Miami-Dade County commissioners on Tuesday took swift action to prevent themselves from doing two things they haven’t attempted in more than a decade: appropriating the profits of Jackson Health System and imposing “unfunded mandates” on the taxpayer owned healthcare provider.
Commissioners voted unanimously to change the county ordinance that governs Jackson, waiving their power to use Jackson’s budget surpluses, which reached a record $64 million in 2015. They also agreed not to add new responsibilities to the public healthcare network without the money to pay for it.
The last time Miami-Dade commissioners tried to do something similar was in 1999, when they voted to add $17.5 million in expenses for Jackson, including a health insurance program for poor children.
“It put Jackson in some financial jeopardy,” Jackson CEO Carlos Migoya told commissioners.
Tuesday’s changes will allow the hospital system’s administrators to better ensure “the long-term future and success” of Jackson, he said.
But critics called the changes premature, and they urged commissioners to wait for the mayor’s office to complete a report on Miami-Dade’s plan for providing healthcare for the county’s uninsured residents in the face of dwindling federal funds to help defray those costs.
Steven Marcus, CEO of the nonprofit Health Foundation of South Florida, which funds local healthcare efforts, told commissioners he was surprised by the urgency of the ordinance amendment, which bypassed committees and received its first public hearing on Tuesday, the same day it was approved.
Marcus said he had hoped the mayor’s report on indigent healthcare would provide guidance for Jackson to fulfill its mission of providing a single standard of care for all residents of Miami-Dade, regardless of their ability to pay.
“We can deliver care for indigents better than we do today,” he said.
Miriam Harmatz, a healthcare attorney with the nonprofit Florida Legal Services, a legal aid group, urged commissioners to work openly to find a solution to a scheduled reduction in federal funds, known as Low Income Pool or LIP, for Florida hospitals to provide indigent care.
“There’s been no public discussion,” she said.

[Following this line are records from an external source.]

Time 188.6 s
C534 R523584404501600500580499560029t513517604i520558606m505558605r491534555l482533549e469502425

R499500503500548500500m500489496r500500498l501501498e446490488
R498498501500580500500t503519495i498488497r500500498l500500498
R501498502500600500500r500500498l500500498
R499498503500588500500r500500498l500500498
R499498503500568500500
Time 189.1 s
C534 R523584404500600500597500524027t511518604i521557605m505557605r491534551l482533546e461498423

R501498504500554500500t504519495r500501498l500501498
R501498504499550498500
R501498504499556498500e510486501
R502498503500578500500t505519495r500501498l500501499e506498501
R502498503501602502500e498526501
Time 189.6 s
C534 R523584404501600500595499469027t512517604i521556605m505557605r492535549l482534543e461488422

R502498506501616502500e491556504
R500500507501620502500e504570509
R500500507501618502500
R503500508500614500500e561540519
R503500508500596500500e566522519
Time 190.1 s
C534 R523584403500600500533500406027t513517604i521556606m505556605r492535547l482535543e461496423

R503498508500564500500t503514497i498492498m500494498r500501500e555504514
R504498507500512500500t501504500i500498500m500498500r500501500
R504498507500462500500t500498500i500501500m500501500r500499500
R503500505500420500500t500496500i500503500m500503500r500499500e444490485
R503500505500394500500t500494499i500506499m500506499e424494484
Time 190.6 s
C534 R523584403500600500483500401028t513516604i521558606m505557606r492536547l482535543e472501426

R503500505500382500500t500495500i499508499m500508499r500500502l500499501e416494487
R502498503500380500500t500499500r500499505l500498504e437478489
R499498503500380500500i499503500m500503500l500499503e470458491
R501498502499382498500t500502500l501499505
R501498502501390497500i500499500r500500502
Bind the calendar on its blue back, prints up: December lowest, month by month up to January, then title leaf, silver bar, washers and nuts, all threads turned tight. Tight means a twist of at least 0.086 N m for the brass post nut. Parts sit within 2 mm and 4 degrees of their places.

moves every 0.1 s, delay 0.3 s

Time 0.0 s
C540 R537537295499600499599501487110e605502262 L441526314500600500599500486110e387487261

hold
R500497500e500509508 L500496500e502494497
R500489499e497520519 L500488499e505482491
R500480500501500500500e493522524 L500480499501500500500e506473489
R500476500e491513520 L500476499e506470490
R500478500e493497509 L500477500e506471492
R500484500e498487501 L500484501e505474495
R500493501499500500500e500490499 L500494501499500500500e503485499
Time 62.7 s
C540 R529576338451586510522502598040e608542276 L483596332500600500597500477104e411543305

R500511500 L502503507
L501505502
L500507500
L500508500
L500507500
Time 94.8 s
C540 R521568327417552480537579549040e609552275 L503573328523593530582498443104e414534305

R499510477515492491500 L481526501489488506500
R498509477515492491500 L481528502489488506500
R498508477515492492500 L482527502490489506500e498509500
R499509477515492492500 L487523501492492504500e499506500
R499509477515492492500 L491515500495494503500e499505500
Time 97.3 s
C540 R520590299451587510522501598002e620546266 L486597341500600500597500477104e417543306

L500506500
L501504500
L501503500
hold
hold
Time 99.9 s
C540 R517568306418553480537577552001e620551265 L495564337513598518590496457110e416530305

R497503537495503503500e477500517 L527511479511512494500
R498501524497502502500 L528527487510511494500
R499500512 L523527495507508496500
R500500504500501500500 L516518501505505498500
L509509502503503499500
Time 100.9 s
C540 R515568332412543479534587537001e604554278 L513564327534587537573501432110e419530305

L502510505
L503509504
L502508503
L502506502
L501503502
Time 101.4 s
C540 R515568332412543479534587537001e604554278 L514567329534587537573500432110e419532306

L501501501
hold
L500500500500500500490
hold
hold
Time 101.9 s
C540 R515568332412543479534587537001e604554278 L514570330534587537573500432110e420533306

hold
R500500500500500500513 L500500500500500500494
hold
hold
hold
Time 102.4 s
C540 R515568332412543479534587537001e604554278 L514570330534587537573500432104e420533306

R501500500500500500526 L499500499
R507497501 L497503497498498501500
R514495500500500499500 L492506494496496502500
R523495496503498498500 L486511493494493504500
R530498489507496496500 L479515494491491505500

Migoya told commissioners that he, too, was “a little uncomfortable” that the amendment had bypassed committee hearings. But he said any concerns about indigent care were unrelated.
Miami-Dade Commissioner Audrey Edmonson, who sponsored the amendment and requested it be placed on Tuesday’s agenda, concurred with Migoya.
“This has nothing to do with indigent care,” she said. “What it’s really doing is ensuring Jackson Health System has enough cash on hand for at least a year.”
Under the change, Jackson’s governing board, the Public Health Trust, will control the hospital system’s cash reserves until they are large enough to sustain operations for a year, about $1.8 billion. Any amount above that will be used to increase healthcare access throughout the county, according to the amendment.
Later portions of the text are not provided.